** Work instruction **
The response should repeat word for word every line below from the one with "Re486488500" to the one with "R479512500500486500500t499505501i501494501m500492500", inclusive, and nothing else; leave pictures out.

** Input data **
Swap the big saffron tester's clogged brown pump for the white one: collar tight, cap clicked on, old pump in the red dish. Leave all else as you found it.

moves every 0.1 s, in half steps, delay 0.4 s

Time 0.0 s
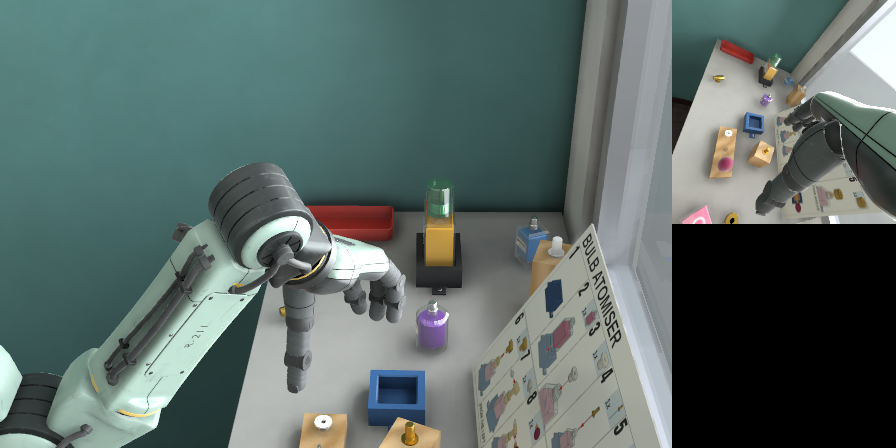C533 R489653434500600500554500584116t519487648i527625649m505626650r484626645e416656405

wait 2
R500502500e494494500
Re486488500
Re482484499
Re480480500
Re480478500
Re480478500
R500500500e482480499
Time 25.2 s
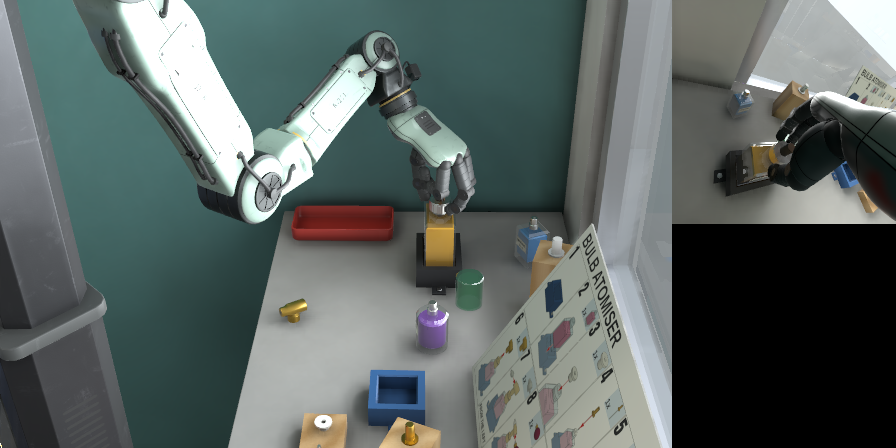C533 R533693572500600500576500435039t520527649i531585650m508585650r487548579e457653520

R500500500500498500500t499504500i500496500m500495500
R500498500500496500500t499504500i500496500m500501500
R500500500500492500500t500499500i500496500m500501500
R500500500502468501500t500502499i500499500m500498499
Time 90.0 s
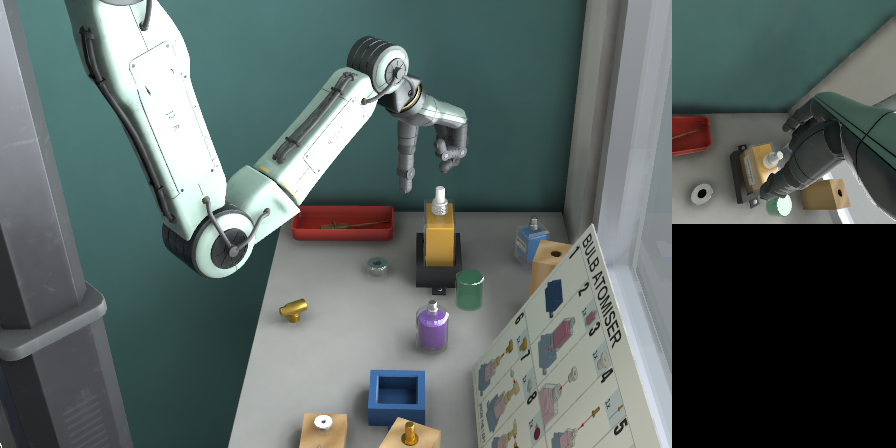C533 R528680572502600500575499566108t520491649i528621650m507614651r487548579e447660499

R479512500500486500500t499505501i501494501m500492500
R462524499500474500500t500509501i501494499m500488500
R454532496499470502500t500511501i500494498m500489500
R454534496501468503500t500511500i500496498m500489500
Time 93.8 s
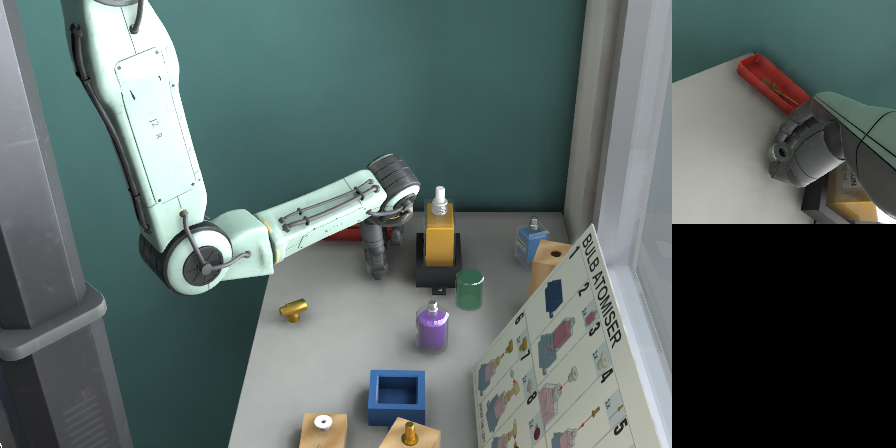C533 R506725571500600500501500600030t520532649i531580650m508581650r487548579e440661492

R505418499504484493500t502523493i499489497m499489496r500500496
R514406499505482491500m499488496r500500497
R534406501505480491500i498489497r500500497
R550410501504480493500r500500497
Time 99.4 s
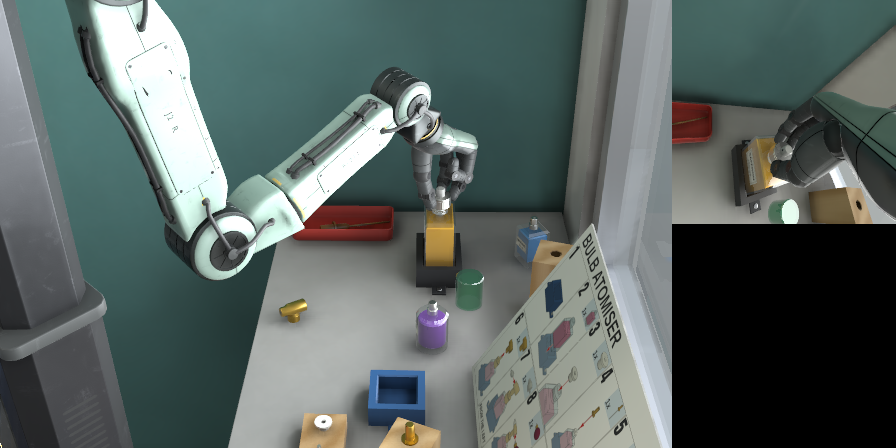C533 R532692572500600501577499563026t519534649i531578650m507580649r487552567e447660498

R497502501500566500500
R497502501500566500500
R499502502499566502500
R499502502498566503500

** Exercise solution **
Re486488500
Re482484499
Re480480500
Re480478500
Re480478500
R500500500e482480499
Time 25.2 s
C533 R533693572500600500576500435039t520527649i531585650m508585650r487548579e457653520

R500500500500498500500t499504500i500496500m500495500
R500498500500496500500t499504500i500496500m500501500
R500500500500492500500t500499500i500496500m500501500
R500500500502468501500t500502499i500499500m500498499
Time 90.0 s
C533 R528680572502600500575499566108t520491649i528621650m507614651r487548579e447660499

R479512500500486500500t499505501i501494501m500492500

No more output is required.